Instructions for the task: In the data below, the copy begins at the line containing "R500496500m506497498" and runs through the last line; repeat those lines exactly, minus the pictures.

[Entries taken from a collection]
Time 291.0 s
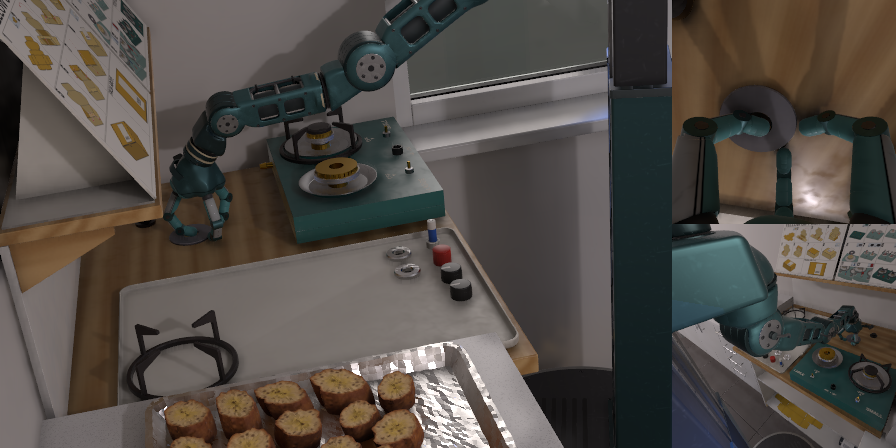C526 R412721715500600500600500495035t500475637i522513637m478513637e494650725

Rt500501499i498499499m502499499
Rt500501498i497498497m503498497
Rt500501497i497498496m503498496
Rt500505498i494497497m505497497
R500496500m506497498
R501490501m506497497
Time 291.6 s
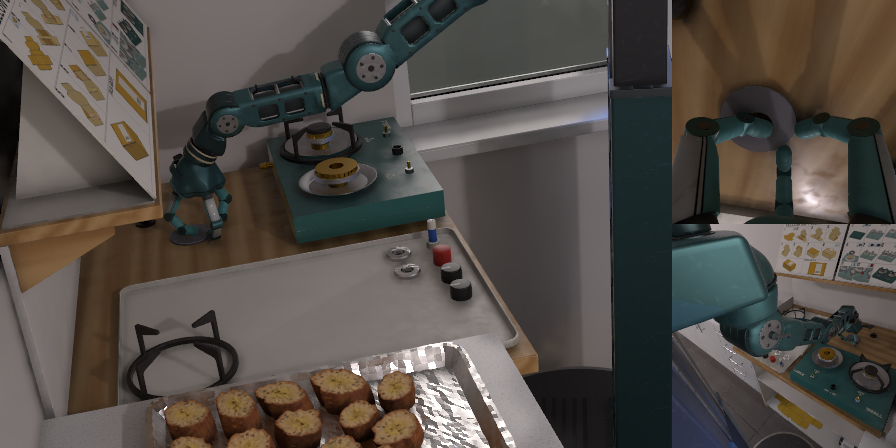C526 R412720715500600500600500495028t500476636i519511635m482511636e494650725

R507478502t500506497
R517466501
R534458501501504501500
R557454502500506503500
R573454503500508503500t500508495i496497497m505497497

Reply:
R500496500m506497498
R501490501m506497497
Time 291.6 s
C526 R412720715500600500600500495028t500476636i519511635m482511636e494650725

R507478502t500506497
R517466501
R534458501501504501500
R557454502500506503500
R573454503500508503500t500508495i496497497m505497497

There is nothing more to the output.